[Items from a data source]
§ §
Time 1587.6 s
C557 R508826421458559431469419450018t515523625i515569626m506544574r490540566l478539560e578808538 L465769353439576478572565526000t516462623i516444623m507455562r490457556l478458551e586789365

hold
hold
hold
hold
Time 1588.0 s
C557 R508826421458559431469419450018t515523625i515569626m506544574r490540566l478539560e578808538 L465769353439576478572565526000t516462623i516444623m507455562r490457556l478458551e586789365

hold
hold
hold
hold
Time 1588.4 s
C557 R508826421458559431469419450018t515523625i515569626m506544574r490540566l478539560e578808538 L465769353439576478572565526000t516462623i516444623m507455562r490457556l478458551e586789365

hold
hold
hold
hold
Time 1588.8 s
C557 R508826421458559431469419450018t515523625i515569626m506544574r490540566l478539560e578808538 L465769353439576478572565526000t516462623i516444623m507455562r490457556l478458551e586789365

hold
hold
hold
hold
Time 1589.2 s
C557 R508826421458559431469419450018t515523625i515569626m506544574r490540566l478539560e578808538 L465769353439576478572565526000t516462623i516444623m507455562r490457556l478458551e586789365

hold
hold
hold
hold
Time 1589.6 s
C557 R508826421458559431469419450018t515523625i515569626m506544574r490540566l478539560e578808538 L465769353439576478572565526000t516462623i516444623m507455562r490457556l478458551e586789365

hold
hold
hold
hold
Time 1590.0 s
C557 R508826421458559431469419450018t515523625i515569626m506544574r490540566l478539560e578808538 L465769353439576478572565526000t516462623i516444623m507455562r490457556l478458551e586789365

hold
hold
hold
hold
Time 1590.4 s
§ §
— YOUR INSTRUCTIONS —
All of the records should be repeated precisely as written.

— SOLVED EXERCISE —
Time 1587.6 s
C557 R508826421458559431469419450018t515523625i515569626m506544574r490540566l478539560e578808538 L465769353439576478572565526000t516462623i516444623m507455562r490457556l478458551e586789365

hold
hold
hold
hold
Time 1588.0 s
C557 R508826421458559431469419450018t515523625i515569626m506544574r490540566l478539560e578808538 L465769353439576478572565526000t516462623i516444623m507455562r490457556l478458551e586789365

hold
hold
hold
hold
Time 1588.4 s
C557 R508826421458559431469419450018t515523625i515569626m506544574r490540566l478539560e578808538 L465769353439576478572565526000t516462623i516444623m507455562r490457556l478458551e586789365

hold
hold
hold
hold
Time 1588.8 s
C557 R508826421458559431469419450018t515523625i515569626m506544574r490540566l478539560e578808538 L465769353439576478572565526000t516462623i516444623m507455562r490457556l478458551e586789365

hold
hold
hold
hold
Time 1589.2 s
C557 R508826421458559431469419450018t515523625i515569626m506544574r490540566l478539560e578808538 L465769353439576478572565526000t516462623i516444623m507455562r490457556l478458551e586789365

hold
hold
hold
hold
Time 1589.6 s
C557 R508826421458559431469419450018t515523625i515569626m506544574r490540566l478539560e578808538 L465769353439576478572565526000t516462623i516444623m507455562r490457556l478458551e586789365

hold
hold
hold
hold
Time 1590.0 s
C557 R508826421458559431469419450018t515523625i515569626m506544574r490540566l478539560e578808538 L465769353439576478572565526000t516462623i516444623m507455562r490457556l478458551e586789365

hold
hold
hold
hold
Time 1590.4 s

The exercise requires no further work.